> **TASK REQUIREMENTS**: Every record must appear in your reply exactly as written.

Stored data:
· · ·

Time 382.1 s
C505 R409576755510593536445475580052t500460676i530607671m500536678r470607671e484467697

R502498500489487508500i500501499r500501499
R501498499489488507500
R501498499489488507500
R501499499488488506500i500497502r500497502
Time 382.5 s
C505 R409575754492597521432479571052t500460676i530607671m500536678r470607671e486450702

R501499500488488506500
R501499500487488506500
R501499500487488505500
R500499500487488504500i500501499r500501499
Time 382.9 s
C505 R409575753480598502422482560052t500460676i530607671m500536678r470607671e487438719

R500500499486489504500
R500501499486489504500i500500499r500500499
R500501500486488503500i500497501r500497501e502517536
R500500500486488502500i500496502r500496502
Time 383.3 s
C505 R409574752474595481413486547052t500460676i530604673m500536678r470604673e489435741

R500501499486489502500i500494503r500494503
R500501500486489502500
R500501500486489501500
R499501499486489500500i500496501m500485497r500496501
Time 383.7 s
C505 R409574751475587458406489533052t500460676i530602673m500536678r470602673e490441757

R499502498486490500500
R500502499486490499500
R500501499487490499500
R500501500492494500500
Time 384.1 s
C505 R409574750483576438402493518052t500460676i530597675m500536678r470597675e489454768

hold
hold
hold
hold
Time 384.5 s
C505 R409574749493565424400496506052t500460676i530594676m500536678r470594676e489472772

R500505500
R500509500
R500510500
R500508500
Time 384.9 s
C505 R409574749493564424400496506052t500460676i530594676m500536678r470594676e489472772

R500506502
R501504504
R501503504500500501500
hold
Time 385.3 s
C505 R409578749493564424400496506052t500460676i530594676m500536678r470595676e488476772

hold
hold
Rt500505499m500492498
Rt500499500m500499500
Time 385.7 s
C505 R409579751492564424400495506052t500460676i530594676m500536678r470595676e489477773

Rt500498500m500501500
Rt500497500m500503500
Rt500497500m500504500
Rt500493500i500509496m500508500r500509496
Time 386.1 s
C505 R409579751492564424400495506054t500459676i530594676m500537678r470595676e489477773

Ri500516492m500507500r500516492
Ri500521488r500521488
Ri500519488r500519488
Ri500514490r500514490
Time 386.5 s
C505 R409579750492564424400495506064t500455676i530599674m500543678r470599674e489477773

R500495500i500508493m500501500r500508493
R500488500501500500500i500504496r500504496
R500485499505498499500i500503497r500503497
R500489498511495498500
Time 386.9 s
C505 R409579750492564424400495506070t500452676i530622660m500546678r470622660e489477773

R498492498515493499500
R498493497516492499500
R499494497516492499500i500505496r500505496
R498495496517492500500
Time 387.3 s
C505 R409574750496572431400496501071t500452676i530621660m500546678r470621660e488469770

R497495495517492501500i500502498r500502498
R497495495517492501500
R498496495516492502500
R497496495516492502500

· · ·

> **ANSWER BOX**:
Time 382.1 s
C505 R409576755510593536445475580052t500460676i530607671m500536678r470607671e484467697

R502498500489487508500i500501499r500501499
R501498499489488507500
R501498499489488507500
R501499499488488506500i500497502r500497502
Time 382.5 s
C505 R409575754492597521432479571052t500460676i530607671m500536678r470607671e486450702

R501499500488488506500
R501499500487488506500
R501499500487488505500
R500499500487488504500i500501499r500501499
Time 382.9 s
C505 R409575753480598502422482560052t500460676i530607671m500536678r470607671e487438719

R500500499486489504500
R500501499486489504500i500500499r500500499
R500501500486488503500i500497501r500497501e502517536
R500500500486488502500i500496502r500496502
Time 383.3 s
C505 R409574752474595481413486547052t500460676i530604673m500536678r470604673e489435741

R500501499486489502500i500494503r500494503
R500501500486489502500
R500501500486489501500
R499501499486489500500i500496501m500485497r500496501
Time 383.7 s
C505 R409574751475587458406489533052t500460676i530602673m500536678r470602673e490441757

R499502498486490500500
R500502499486490499500
R500501499487490499500
R500501500492494500500
Time 384.1 s
C505 R409574750483576438402493518052t500460676i530597675m500536678r470597675e489454768

hold
hold
hold
hold
Time 384.5 s
C505 R409574749493565424400496506052t500460676i530594676m500536678r470594676e489472772

R500505500
R500509500
R500510500
R500508500
Time 384.9 s
C505 R409574749493564424400496506052t500460676i530594676m500536678r470594676e489472772

R500506502
R501504504
R501503504500500501500
hold
Time 385.3 s
C505 R409578749493564424400496506052t500460676i530594676m500536678r470595676e488476772

hold
hold
Rt500505499m500492498
Rt500499500m500499500
Time 385.7 s
C505 R409579751492564424400495506052t500460676i530594676m500536678r470595676e489477773

Rt500498500m500501500
Rt500497500m500503500
Rt500497500m500504500
Rt500493500i500509496m500508500r500509496
Time 386.1 s
C505 R409579751492564424400495506054t500459676i530594676m500537678r470595676e489477773

Ri500516492m500507500r500516492
Ri500521488r500521488
Ri500519488r500519488
Ri500514490r500514490
Time 386.5 s
C505 R409579750492564424400495506064t500455676i530599674m500543678r470599674e489477773

R500495500i500508493m500501500r500508493
R500488500501500500500i500504496r500504496
R500485499505498499500i500503497r500503497
R500489498511495498500
Time 386.9 s
C505 R409579750492564424400495506070t500452676i530622660m500546678r470622660e489477773

R498492498515493499500
R498493497516492499500
R499494497516492499500i500505496r500505496
R498495496517492500500
Time 387.3 s
C505 R409574750496572431400496501071t500452676i530621660m500546678r470621660e488469770

R497495495517492501500i500502498r500502498
R497495495517492501500
R498496495516492502500
R497496495516492502500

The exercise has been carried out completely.